CALL: a triangle of triangles

Montoro, Carlos and Hampel, Regine (2012). CALL: a triangle of triangles. The EuroCALL Review, 20(1)

URL: http://www.eurocall-languages.org/review/20/papers...

Abstract

Institutional investment in technology and infrastructure for the provision of new online and self-access language learning opportunities is not always accompanied by the necessary changes in the practices of learners, practitioners and managers in higher education (Wertsch, 2002). As a result, feelings of frustration, helplessness and confusion in individuals can begin to emerge soon after the initial excitement and novelty wear off. A large investment project that has little or no overall impact may give rise to questions about the adequate use of resources and ultimately lead to abandoning, discontinuing or replacing the project.

What lies at the root of failures to implement CALL institutionally? How can new practices emerge from existing ones? To explore these questions, in this paper we describe a project based on the assumption that the proposed CALL triangle consisting of the student, the teacher and the institution should be seen as a triangle of triangles, that is, the combination of three separate triangles, each one representing the specific activity system of the student, the teacher and the institution. The rationale is that these activities have different objects and motives as well as their own inner contradictions manifested in various ways.

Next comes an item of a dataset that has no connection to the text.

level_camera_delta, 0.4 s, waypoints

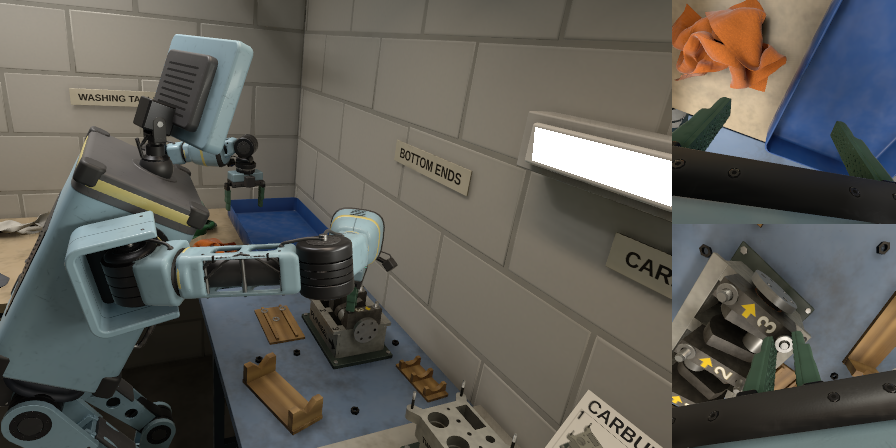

Building upon activity theory (Leontiev, 1978; Vygotsky 1987; Engeström, 1987) and expansive learning theory (Engeström, 1987) principles, the authors advocate the Change Laboratory methodology developed at CRADLE (University of Helsinki’s Center for Research on Activity, Development and Learning) to bridge gaps between the three activities of the student, the teacher and the institution by finding a shared object, building a common zone of proximal development and creating the necessary tools that could lead to the formation of a new collective activity.